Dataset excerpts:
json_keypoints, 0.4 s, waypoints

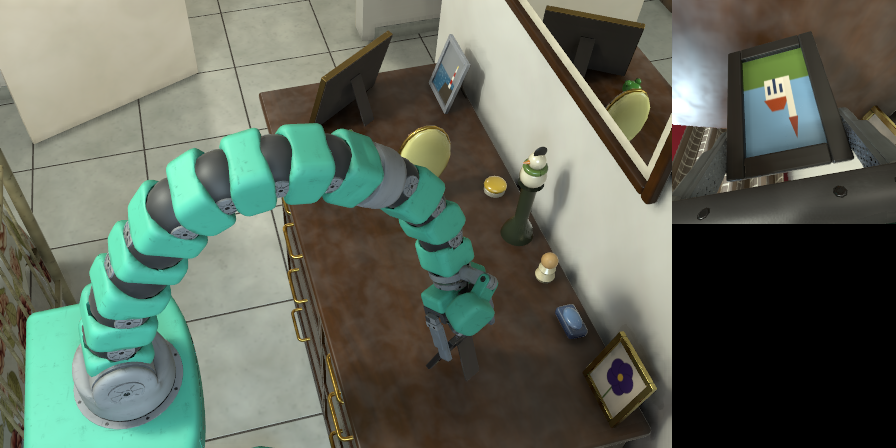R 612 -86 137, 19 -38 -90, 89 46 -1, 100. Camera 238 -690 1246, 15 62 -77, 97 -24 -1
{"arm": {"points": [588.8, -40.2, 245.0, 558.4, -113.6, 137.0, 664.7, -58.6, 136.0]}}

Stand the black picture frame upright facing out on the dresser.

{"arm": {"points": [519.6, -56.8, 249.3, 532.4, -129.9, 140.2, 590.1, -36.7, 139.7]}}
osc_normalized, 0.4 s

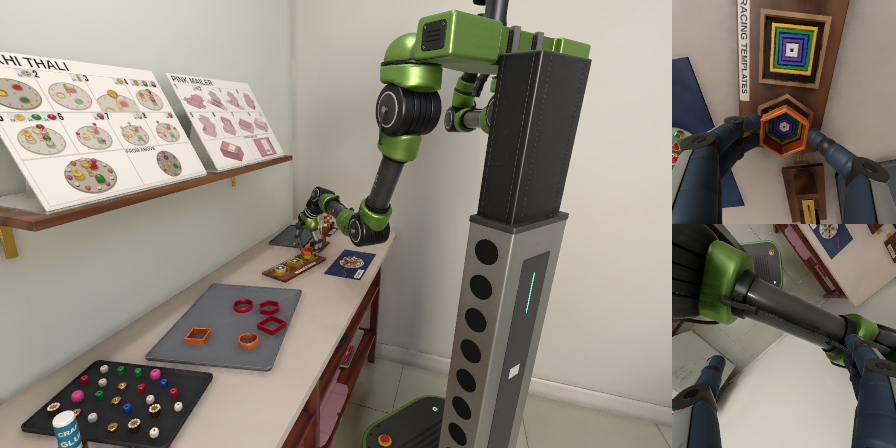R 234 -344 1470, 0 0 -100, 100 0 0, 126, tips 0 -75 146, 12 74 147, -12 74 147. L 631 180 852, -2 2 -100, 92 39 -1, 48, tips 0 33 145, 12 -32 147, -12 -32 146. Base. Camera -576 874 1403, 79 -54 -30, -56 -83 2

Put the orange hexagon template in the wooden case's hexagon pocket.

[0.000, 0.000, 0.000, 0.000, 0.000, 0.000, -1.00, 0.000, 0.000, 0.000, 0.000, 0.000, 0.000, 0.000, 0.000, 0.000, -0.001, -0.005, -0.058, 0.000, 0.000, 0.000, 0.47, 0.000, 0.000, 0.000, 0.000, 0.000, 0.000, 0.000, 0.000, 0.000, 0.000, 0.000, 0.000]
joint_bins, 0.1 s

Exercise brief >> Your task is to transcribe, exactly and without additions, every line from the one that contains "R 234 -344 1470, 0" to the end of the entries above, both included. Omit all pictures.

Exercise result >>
R 234 -344 1470, 0 0 -100, 100 0 0, 126, tips 0 -75 146, 12 74 147, -12 74 147. L 631 180 852, -2 2 -100, 92 39 -1, 48, tips 0 33 145, 12 -32 147, -12 -32 146. Base. Camera -576 874 1403, 79 -54 -30, -56 -83 2

Put the orange hexagon template in the wooden case's hexagon pocket.

[0.000, 0.000, 0.000, 0.000, 0.000, 0.000, -1.00, 0.000, 0.000, 0.000, 0.000, 0.000, 0.000, 0.000, 0.000, 0.000, -0.001, -0.005, -0.058, 0.000, 0.000, 0.000, 0.47, 0.000, 0.000, 0.000, 0.000, 0.000, 0.000, 0.000, 0.000, 0.000, 0.000, 0.000, 0.000]
joint_bins, 0.1 s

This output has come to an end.